■ Die Todesmaschine in Ruanda muß angehalten werden
: Angst vor Parteinahme

Ein Teil der Menschheit wird unter unseren Augen gerade von der Weltkarte gestrichen. Das Programm der Vernichtung, die organisierte Schlächterei, die in Ruanda Hutu-Extremisten veranstalten, wird mit dem Verschwinden der letzten Tutsi und der letzten ruandischen Oppositionellen zu ihrem Ende kommen. Es geht um einen Genozid, ein Unternehmen geplanter Zerstörung menschlicher Wesen.

Die internationale Reaktion darauf war zunächst einfach und klassisch: Man diskutiert in Variationen das Thema interethnischer Gewalt, evakuiert die Ausländer, ruft zur Einstellung der „Kämpfe“ auf und baut die Logistik für humanitäre Hilfe auf. Schließlich wird die Wirklichkeit begriffen, und eine Regierung, in diesem Fall die französische, entscheidet sich zu handeln. Doch heute in Ruanda handeln heißt, mit den Mitteln einer Armee die Fortsetzung des Genozids zu verbieten, die als Geisel genommene Bevölkerung zu befreien, bevor sie dem Tod anheimgestellt wird, die bewaffneten Gruppen, die die Speerspitze der Massaker sind, zu neutralisieren, die Verurteilung der Henker vorzubereiten, weil es für Verbrechen dieser Dimension keine Straffreiheit geben darf.

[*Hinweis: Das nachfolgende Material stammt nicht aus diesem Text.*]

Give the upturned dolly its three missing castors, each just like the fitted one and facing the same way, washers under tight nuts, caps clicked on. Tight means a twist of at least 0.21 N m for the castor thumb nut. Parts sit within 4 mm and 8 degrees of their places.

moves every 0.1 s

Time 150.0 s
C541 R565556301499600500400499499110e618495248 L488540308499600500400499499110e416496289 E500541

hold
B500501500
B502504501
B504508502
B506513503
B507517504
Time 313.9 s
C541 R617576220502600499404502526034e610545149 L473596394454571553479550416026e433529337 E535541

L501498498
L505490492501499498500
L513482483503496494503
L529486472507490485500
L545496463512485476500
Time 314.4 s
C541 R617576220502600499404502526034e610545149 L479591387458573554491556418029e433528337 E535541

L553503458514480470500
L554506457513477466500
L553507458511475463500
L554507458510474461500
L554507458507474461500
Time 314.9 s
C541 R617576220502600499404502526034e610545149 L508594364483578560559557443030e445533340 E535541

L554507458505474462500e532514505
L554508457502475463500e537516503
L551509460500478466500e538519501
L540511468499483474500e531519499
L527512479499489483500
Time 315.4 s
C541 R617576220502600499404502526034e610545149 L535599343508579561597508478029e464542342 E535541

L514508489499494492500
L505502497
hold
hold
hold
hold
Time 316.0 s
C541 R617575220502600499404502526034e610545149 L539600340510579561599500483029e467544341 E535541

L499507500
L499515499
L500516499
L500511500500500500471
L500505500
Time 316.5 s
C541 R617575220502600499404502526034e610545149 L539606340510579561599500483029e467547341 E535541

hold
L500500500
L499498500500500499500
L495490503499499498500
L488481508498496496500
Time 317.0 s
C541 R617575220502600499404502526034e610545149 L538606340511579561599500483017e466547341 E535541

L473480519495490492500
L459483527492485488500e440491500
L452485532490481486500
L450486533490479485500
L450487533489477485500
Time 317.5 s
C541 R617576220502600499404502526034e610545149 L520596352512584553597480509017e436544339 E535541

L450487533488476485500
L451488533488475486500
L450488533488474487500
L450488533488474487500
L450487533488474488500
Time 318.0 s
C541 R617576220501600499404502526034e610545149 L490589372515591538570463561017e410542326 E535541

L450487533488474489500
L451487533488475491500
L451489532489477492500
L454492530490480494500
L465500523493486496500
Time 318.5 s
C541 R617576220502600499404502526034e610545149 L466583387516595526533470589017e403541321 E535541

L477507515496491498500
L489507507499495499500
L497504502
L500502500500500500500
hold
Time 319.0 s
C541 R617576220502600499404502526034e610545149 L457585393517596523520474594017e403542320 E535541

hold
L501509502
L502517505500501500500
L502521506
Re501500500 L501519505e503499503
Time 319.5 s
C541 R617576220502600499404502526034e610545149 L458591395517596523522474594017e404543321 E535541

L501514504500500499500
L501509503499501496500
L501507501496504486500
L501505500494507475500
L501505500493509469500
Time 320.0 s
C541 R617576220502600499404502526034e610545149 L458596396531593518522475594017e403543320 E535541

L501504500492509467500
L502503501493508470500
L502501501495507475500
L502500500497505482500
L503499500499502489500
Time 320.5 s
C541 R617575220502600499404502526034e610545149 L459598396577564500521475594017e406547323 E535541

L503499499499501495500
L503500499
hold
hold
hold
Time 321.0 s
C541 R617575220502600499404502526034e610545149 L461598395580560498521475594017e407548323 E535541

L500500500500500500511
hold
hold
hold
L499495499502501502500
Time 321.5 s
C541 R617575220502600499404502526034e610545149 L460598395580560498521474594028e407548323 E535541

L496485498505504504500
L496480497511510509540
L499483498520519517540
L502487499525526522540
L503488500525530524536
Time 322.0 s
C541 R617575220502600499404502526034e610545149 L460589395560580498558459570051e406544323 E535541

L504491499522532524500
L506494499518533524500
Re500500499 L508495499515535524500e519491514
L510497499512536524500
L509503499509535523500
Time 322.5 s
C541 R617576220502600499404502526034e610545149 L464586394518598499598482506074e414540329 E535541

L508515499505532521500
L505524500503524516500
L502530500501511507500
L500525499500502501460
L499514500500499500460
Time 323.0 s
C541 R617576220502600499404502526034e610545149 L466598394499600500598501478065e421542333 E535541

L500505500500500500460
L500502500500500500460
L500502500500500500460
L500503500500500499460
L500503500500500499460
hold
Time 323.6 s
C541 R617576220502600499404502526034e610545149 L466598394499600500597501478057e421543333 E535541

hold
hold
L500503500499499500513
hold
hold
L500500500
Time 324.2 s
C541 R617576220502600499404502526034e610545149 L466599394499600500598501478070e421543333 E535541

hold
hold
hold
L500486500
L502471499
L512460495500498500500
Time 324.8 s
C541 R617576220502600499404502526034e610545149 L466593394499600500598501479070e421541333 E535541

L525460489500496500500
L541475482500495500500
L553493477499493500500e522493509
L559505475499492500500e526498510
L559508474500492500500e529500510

Die Kritik an der schändlichen Hilfe, die Frankreich dem Regime, das für die Schlächterei verantwortlich ist, zukommen ließ, ist eine Sache. Aber heute ist etwas anderes viel dringlicher: Man muß diese Todesmaschine anhalten, auch wenn es spät ist, auch wenn es schwierig ist. Die humanitäre Hilfe kann am Vernichtungsprogramm, das sich die Hutu-Extremisten vorgenommen haben, nichts ändern.

Die Resolution 929 des Sicherheitsrats der Vereinten Nationen, in der der Begriff des Genozids vermieden wurde, ist ein beredtes Beispiel für einen Geist des Kleinmuts. Zunächst erkennt die oberste Instanz der UNO an, daß „die Situation in Ruanda einen einmaligen Fall darstellt“, dann zieht sie sich aber auf den „strikt humanitären Charakter dieser Operation“ zurück, „die in einer unparteiischen, neutralen Weise durchgeführt wird“. Und schließlich werden dann Henker und Opfer einmal mehr in einen Topf geworfen, indem gefordert wird, „daß alle Konfliktparteien [...] sofort alle Massaker aufgeben“.

Wird das Humanitäre einmal mehr als Argument hinhalten müssen, um sich vor der Parteinahme zu drücken? Werden die Folterer Gesprächspartner oder Angriffsziel der in dieser Operation engagierten Truppen sein? Wird unser Jahrhundert, das 1915 mit einem Genozid, dem Völkermord an den Armeniern, eröffnet wurde, so enden, wie es begonnen hat: unter dem Siegel der Schande? Rony Brauman

Ex-Präsident der Hilfsorganisation „Médecins sans frontières“; der Text ist, stark gekürzt, Le Monde vom 30.6.94 entnommen.